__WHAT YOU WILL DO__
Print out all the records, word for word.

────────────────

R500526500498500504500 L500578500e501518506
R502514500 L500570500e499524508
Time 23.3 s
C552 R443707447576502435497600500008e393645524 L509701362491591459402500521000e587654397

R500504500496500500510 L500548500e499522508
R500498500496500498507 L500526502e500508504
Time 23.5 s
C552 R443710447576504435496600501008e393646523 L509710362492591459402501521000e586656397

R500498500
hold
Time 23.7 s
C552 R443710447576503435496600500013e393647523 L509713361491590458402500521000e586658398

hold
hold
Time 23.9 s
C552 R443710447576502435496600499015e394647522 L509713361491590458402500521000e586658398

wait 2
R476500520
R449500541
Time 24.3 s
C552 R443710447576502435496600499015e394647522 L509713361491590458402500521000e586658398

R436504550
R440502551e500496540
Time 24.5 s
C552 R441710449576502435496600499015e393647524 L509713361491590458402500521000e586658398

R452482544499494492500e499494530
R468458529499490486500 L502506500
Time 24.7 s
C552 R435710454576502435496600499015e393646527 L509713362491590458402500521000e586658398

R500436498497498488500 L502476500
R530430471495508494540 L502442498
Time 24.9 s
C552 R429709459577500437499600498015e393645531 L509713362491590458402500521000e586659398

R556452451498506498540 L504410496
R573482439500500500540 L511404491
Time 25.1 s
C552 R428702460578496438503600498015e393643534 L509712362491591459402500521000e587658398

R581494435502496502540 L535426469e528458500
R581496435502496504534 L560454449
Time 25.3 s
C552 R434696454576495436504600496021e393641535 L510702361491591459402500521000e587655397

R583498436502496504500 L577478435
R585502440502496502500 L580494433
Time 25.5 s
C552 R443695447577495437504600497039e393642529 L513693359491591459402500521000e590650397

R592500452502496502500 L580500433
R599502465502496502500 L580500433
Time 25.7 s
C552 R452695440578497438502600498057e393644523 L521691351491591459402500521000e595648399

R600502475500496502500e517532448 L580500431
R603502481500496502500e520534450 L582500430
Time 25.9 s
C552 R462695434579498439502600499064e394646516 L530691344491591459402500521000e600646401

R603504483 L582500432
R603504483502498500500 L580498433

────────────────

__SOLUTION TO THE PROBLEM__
R500526500498500504500 L500578500e501518506
R502514500 L500570500e499524508
Time 23.3 s
C552 R443707447576502435497600500008e393645524 L509701362491591459402500521000e587654397

R500504500496500500510 L500548500e499522508
R500498500496500498507 L500526502e500508504
Time 23.5 s
C552 R443710447576504435496600501008e393646523 L509710362492591459402501521000e586656397

R500498500
hold
Time 23.7 s
C552 R443710447576503435496600500013e393647523 L509713361491590458402500521000e586658398

hold
hold
Time 23.9 s
C552 R443710447576502435496600499015e394647522 L509713361491590458402500521000e586658398

wait 2
R476500520
R449500541
Time 24.3 s
C552 R443710447576502435496600499015e394647522 L509713361491590458402500521000e586658398

R436504550
R440502551e500496540
Time 24.5 s
C552 R441710449576502435496600499015e393647524 L509713361491590458402500521000e586658398

R452482544499494492500e499494530
R468458529499490486500 L502506500
Time 24.7 s
C552 R435710454576502435496600499015e393646527 L509713362491590458402500521000e586658398

R500436498497498488500 L502476500
R530430471495508494540 L502442498
Time 24.9 s
C552 R429709459577500437499600498015e393645531 L509713362491590458402500521000e586659398

R556452451498506498540 L504410496
R573482439500500500540 L511404491
Time 25.1 s
C552 R428702460578496438503600498015e393643534 L509712362491591459402500521000e587658398

R581494435502496502540 L535426469e528458500
R581496435502496504534 L560454449
Time 25.3 s
C552 R434696454576495436504600496021e393641535 L510702361491591459402500521000e587655397

R583498436502496504500 L577478435
R585502440502496502500 L580494433
Time 25.5 s
C552 R443695447577495437504600497039e393642529 L513693359491591459402500521000e590650397

R592500452502496502500 L580500433
R599502465502496502500 L580500433
Time 25.7 s
C552 R452695440578497438502600498057e393644523 L521691351491591459402500521000e595648399

R600502475500496502500e517532448 L580500431
R603502481500496502500e520534450 L582500430
Time 25.9 s
C552 R462695434579498439502600499064e394646516 L530691344491591459402500521000e600646401

R603504483 L582500432
R603504483502498500500 L580498433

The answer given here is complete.